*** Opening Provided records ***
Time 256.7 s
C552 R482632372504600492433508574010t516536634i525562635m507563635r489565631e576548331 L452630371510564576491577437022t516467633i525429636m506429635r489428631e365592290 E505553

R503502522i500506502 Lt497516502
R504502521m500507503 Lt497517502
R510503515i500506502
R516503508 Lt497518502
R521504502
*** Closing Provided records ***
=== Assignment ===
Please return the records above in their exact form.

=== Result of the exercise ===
Time 256.7 s
C552 R482632372504600492433508574010t516536634i525562635m507563635r489565631e576548331 L452630371510564576491577437022t516467633i525429636m506429635r489428631e365592290 E505553

R503502522i500506502 Lt497516502
R504502521m500507503 Lt497517502
R510503515i500506502
R516503508 Lt497518502
R521504502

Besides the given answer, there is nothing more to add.